A settlement has been reached in the lawsuit involving Fisk University's attempts to sell two paintings given to it by Georgia O'Keeffe. It's a two-stage process: First, the Tennessee Attorney General has given the university 30-days to come up with an alternative to the sale. (Tyler Green notes: "Given Fisk's fundraising history: Don't hold your breath.") Then, if that fails, the museum has agreed to buy one of the paintings (O'Keeffe's Radiator Building) for $7 million and to withdraw its objection to the sale of the other (Marsden Hartley's Painting No. 3) on the open market. Christie's appraised each painting at $8.5 million in 2005. (Green again: "Why, in this art market, anyone is using a two-year-old appraisal is beyond me.") The Tennessean has further details here. Earlier posts about the case, which I've called an example of "survival deaccessioning" (where deacessioning is really the only way to keep the institution alive), here, here, here, and here.
And in other deacessioning news, Kate Taylor has a story in today's New York Sun about the Albright-Knox's decision to sell a number of works. She writes:
"Rarely does a community get as exercised as residents of Buffalo are over the decision by the board of the Albright-Knox Art Gallery to sell almost 200 antiquities and classic works in order to purchase contemporary art. The objects, which include works of African, Oceanic, and pre-Columbian art, Chinese ceramics and porcelain, classical sculpture and Old Master paintings, will be sold in a series of sales at Sotheby's, beginning next month. The most valuable piece, a late Hellenistic/early Roman imperial bronze sculpture of Artemis and the stag, is expected to sell for between $5 million and $7 million. The total sale is estimated at $15 million ...."

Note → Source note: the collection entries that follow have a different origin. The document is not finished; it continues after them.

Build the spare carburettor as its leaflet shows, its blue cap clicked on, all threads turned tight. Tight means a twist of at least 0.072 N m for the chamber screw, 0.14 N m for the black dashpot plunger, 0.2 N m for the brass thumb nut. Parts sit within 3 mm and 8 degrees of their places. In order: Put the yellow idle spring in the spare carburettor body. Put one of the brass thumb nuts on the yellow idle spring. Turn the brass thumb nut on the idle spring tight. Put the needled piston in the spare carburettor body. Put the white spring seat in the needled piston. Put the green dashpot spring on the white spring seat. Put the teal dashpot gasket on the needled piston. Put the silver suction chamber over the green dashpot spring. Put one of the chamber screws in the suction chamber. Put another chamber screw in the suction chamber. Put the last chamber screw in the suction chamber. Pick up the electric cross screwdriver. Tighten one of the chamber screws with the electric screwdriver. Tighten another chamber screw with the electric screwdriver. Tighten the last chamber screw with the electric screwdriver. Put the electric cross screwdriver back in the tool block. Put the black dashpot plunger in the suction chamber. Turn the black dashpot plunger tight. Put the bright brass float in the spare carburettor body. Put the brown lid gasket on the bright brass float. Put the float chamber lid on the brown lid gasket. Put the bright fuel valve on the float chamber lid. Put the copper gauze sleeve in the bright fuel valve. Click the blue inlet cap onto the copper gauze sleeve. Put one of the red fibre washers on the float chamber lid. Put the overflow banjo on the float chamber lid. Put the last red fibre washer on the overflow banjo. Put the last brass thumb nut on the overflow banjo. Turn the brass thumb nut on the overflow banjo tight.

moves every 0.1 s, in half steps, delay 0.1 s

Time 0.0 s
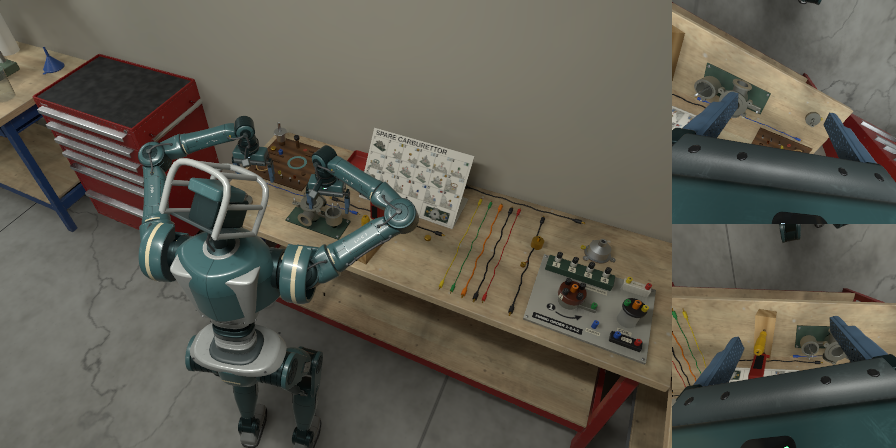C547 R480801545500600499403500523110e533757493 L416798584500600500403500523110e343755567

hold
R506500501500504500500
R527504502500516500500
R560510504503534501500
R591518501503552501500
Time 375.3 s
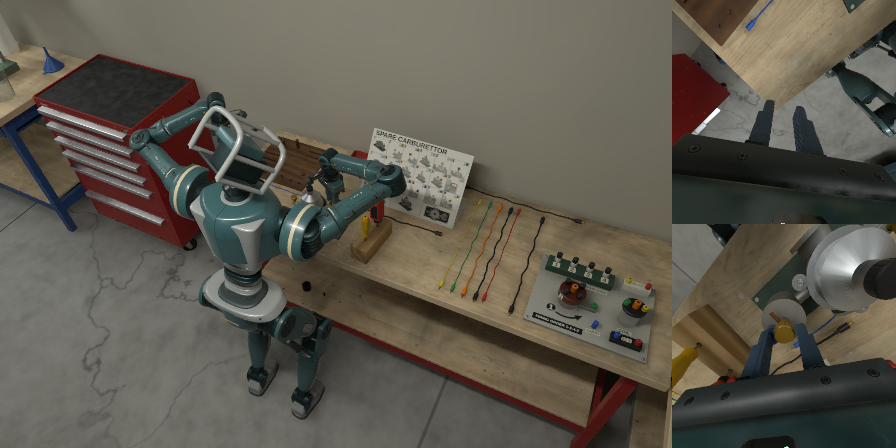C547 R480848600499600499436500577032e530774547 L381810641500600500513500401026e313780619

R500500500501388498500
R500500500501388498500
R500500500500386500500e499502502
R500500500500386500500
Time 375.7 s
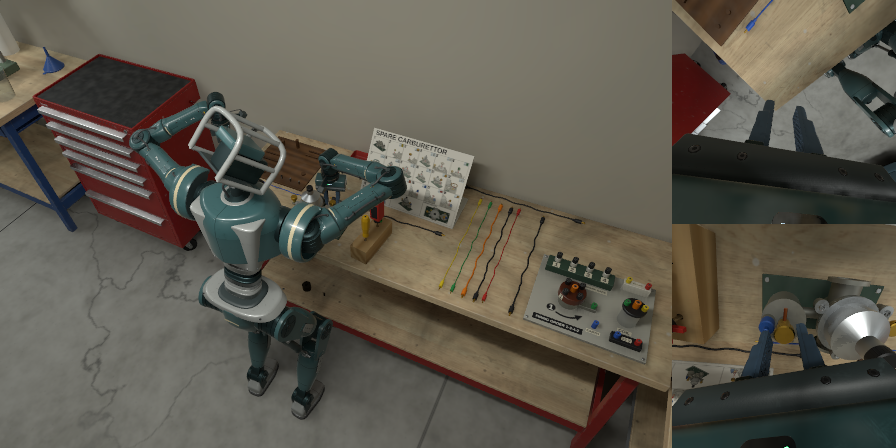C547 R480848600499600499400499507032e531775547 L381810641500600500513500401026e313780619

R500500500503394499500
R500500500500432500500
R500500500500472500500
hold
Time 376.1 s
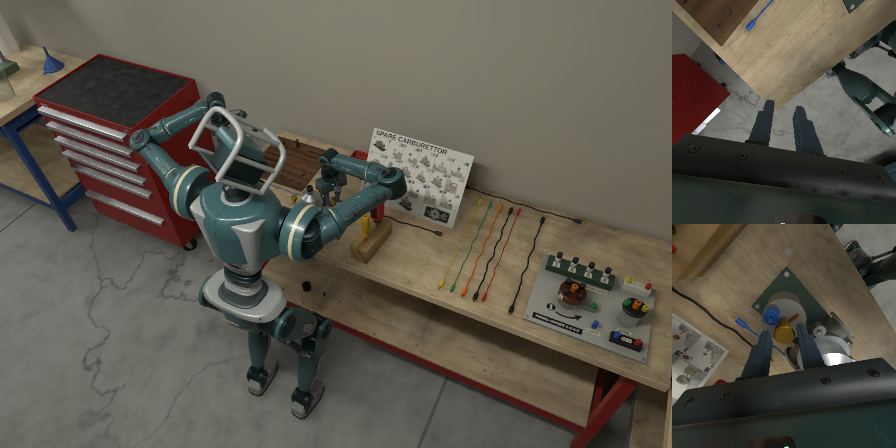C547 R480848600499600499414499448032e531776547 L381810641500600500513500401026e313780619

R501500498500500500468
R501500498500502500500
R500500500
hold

The museum justifies the sale on the ground that the works fall outside of its "core mission," which is collecting contemporary art, not antiquities. Its director says: "We've never had designated curators devoted to any of these areas — to develop the collections or, frankly, to even organize exhibitions around them. As objects on their own, they are important, they're beautiful, but they are clearly outside the main mission." Which elicits this response from a University of Buffalo professor: "He has a responsibility to the people of New York to display the permanent collection." I quote that response because it's an interesting extension of an argument that often gets made in these deaccession debates -- the museum has a responsibility to the public not to: sell this Eakins painting, or trade one Eakins for a better Eakins, or treat its art holdings like capital assets, and so on -- that I think proves a little too much. Of course a museum's trustees owe a duty of complete loyalty to the interests of their beneficiaries -- the public. But it seems to me that's just the start of the conversation, not the end. Are we better off -- that is, is it in the public interest -- to hold onto The Cello Player if it means the loss of The Gross Clinic? Are we better off keeping the Stieglitz Collection intact if it means the bankruptcy of the instituion? Are we better off selling a tiny fraction of the Barnes Collection and keeping it where it was intended to be, or refusing to sell anything and having to move the entire collection to a new home? It seems to me those are the questions that have to be wrestled with in each case, rather than simply invoking "the responsibility to the people of _________."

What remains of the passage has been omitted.